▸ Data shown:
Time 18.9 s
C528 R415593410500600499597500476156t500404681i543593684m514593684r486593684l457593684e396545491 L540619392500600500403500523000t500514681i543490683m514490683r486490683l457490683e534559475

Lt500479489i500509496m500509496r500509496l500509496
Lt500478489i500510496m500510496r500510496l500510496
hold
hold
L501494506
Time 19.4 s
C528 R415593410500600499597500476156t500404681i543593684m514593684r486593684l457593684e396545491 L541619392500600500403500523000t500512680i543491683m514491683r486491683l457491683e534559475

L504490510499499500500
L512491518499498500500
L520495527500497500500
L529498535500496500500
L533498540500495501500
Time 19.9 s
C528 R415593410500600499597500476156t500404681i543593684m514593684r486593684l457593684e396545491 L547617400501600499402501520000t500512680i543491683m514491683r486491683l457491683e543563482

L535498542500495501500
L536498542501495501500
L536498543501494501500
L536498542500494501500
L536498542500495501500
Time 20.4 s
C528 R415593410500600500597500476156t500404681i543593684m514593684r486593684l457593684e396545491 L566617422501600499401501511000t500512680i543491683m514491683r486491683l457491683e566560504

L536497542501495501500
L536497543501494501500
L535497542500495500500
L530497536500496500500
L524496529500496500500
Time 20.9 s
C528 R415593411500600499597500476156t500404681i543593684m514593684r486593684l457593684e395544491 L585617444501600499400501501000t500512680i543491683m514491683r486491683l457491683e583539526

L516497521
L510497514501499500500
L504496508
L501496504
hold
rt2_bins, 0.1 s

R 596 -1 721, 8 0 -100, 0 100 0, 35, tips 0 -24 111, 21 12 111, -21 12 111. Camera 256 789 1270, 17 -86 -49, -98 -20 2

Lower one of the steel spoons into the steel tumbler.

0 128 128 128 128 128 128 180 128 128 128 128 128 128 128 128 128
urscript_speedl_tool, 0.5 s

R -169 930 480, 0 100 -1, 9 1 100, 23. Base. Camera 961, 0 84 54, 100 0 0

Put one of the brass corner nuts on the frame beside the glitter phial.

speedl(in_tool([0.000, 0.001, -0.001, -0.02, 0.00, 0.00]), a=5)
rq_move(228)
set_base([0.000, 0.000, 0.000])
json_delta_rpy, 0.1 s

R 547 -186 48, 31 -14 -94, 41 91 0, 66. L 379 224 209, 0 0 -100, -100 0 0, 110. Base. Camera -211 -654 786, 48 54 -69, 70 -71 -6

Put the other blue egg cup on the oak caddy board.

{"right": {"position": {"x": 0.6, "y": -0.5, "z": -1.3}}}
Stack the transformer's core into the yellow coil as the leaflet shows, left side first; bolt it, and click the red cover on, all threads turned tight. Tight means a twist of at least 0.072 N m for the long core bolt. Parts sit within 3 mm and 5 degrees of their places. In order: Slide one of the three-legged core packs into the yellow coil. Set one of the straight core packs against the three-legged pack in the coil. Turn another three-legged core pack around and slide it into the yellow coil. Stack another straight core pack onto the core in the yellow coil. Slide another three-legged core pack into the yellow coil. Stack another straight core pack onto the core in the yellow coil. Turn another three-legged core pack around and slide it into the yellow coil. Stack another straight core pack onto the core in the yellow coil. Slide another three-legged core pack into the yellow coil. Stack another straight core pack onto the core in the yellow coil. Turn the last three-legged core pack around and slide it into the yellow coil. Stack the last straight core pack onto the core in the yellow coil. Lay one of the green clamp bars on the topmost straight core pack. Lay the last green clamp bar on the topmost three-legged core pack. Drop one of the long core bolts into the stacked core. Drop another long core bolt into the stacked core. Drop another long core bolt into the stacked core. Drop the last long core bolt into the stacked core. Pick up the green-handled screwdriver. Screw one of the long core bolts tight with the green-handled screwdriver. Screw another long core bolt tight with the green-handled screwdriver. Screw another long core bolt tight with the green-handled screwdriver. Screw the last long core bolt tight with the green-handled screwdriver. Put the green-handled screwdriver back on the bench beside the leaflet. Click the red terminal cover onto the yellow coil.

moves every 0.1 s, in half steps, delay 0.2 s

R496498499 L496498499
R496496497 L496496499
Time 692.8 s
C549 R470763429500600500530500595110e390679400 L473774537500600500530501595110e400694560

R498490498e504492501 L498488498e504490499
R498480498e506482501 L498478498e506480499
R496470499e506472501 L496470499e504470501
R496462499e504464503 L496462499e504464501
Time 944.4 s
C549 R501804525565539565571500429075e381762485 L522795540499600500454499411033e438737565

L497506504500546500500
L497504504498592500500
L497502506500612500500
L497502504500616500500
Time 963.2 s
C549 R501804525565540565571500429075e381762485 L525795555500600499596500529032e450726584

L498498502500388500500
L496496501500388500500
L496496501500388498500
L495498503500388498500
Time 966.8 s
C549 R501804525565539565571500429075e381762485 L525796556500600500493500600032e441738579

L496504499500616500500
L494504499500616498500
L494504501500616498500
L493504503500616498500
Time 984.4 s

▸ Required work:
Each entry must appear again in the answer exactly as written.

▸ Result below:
Time 18.9 s
C528 R415593410500600499597500476156t500404681i543593684m514593684r486593684l457593684e396545491 L540619392500600500403500523000t500514681i543490683m514490683r486490683l457490683e534559475

Lt500479489i500509496m500509496r500509496l500509496
Lt500478489i500510496m500510496r500510496l500510496
hold
hold
L501494506
Time 19.4 s
C528 R415593410500600499597500476156t500404681i543593684m514593684r486593684l457593684e396545491 L541619392500600500403500523000t500512680i543491683m514491683r486491683l457491683e534559475

L504490510499499500500
L512491518499498500500
L520495527500497500500
L529498535500496500500
L533498540500495501500
Time 19.9 s
C528 R415593410500600499597500476156t500404681i543593684m514593684r486593684l457593684e396545491 L547617400501600499402501520000t500512680i543491683m514491683r486491683l457491683e543563482

L535498542500495501500
L536498542501495501500
L536498543501494501500
L536498542500494501500
L536498542500495501500
Time 20.4 s
C528 R415593410500600500597500476156t500404681i543593684m514593684r486593684l457593684e396545491 L566617422501600499401501511000t500512680i543491683m514491683r486491683l457491683e566560504

L536497542501495501500
L536497543501494501500
L535497542500495500500
L530497536500496500500
L524496529500496500500
Time 20.9 s
C528 R415593411500600499597500476156t500404681i543593684m514593684r486593684l457593684e395544491 L585617444501600499400501501000t500512680i543491683m514491683r486491683l457491683e583539526

L516497521
L510497514501499500500
L504496508
L501496504
hold
rt2_bins, 0.1 s

R 596 -1 721, 8 0 -100, 0 100 0, 35, tips 0 -24 111, 21 12 111, -21 12 111. Camera 256 789 1270, 17 -86 -49, -98 -20 2

Lower one of the steel spoons into the steel tumbler.

0 128 128 128 128 128 128 180 128 128 128 128 128 128 128 128 128
urscript_speedl_tool, 0.5 s

R -169 930 480, 0 100 -1, 9 1 100, 23. Base. Camera 961, 0 84 54, 100 0 0

Put one of the brass corner nuts on the frame beside the glitter phial.

speedl(in_tool([0.000, 0.001, -0.001, -0.02, 0.00, 0.00]), a=5)
rq_move(228)
set_base([0.000, 0.000, 0.000])
json_delta_rpy, 0.1 s

R 547 -186 48, 31 -14 -94, 41 91 0, 66. L 379 224 209, 0 0 -100, -100 0 0, 110. Base. Camera -211 -654 786, 48 54 -69, 70 -71 -6

Put the other blue egg cup on the oak caddy board.

{"right": {"position": {"x": 0.6, "y": -0.5, "z": -1.3}}}
Stack the transformer's core into the yellow coil as the leaflet shows, left side first; bolt it, and click the red cover on, all threads turned tight. Tight means a twist of at least 0.072 N m for the long core bolt. Parts sit within 3 mm and 5 degrees of their places. In order: Slide one of the three-legged core packs into the yellow coil. Set one of the straight core packs against the three-legged pack in the coil. Turn another three-legged core pack around and slide it into the yellow coil. Stack another straight core pack onto the core in the yellow coil. Slide another three-legged core pack into the yellow coil. Stack another straight core pack onto the core in the yellow coil. Turn another three-legged core pack around and slide it into the yellow coil. Stack another straight core pack onto the core in the yellow coil. Slide another three-legged core pack into the yellow coil. Stack another straight core pack onto the core in the yellow coil. Turn the last three-legged core pack around and slide it into the yellow coil. Stack the last straight core pack onto the core in the yellow coil. Lay one of the green clamp bars on the topmost straight core pack. Lay the last green clamp bar on the topmost three-legged core pack. Drop one of the long core bolts into the stacked core. Drop another long core bolt into the stacked core. Drop another long core bolt into the stacked core. Drop the last long core bolt into the stacked core. Pick up the green-handled screwdriver. Screw one of the long core bolts tight with the green-handled screwdriver. Screw another long core bolt tight with the green-handled screwdriver. Screw another long core bolt tight with the green-handled screwdriver. Screw the last long core bolt tight with the green-handled screwdriver. Put the green-handled screwdriver back on the bench beside the leaflet. Click the red terminal cover onto the yellow coil.

moves every 0.1 s, in half steps, delay 0.2 s

R496498499 L496498499
R496496497 L496496499
Time 692.8 s
C549 R470763429500600500530500595110e390679400 L473774537500600500530501595110e400694560

R498490498e504492501 L498488498e504490499
R498480498e506482501 L498478498e506480499
R496470499e506472501 L496470499e504470501
R496462499e504464503 L496462499e504464501
Time 944.4 s
C549 R501804525565539565571500429075e381762485 L522795540499600500454499411033e438737565

L497506504500546500500
L497504504498592500500
L497502506500612500500
L497502504500616500500
Time 963.2 s
C549 R501804525565540565571500429075e381762485 L525795555500600499596500529032e450726584

L498498502500388500500
L496496501500388500500
L496496501500388498500
L495498503500388498500
Time 966.8 s
C549 R501804525565539565571500429075e381762485 L525796556500600500493500600032e441738579

L496504499500616500500
L494504499500616498500
L494504501500616498500
L493504503500616498500
Time 984.4 s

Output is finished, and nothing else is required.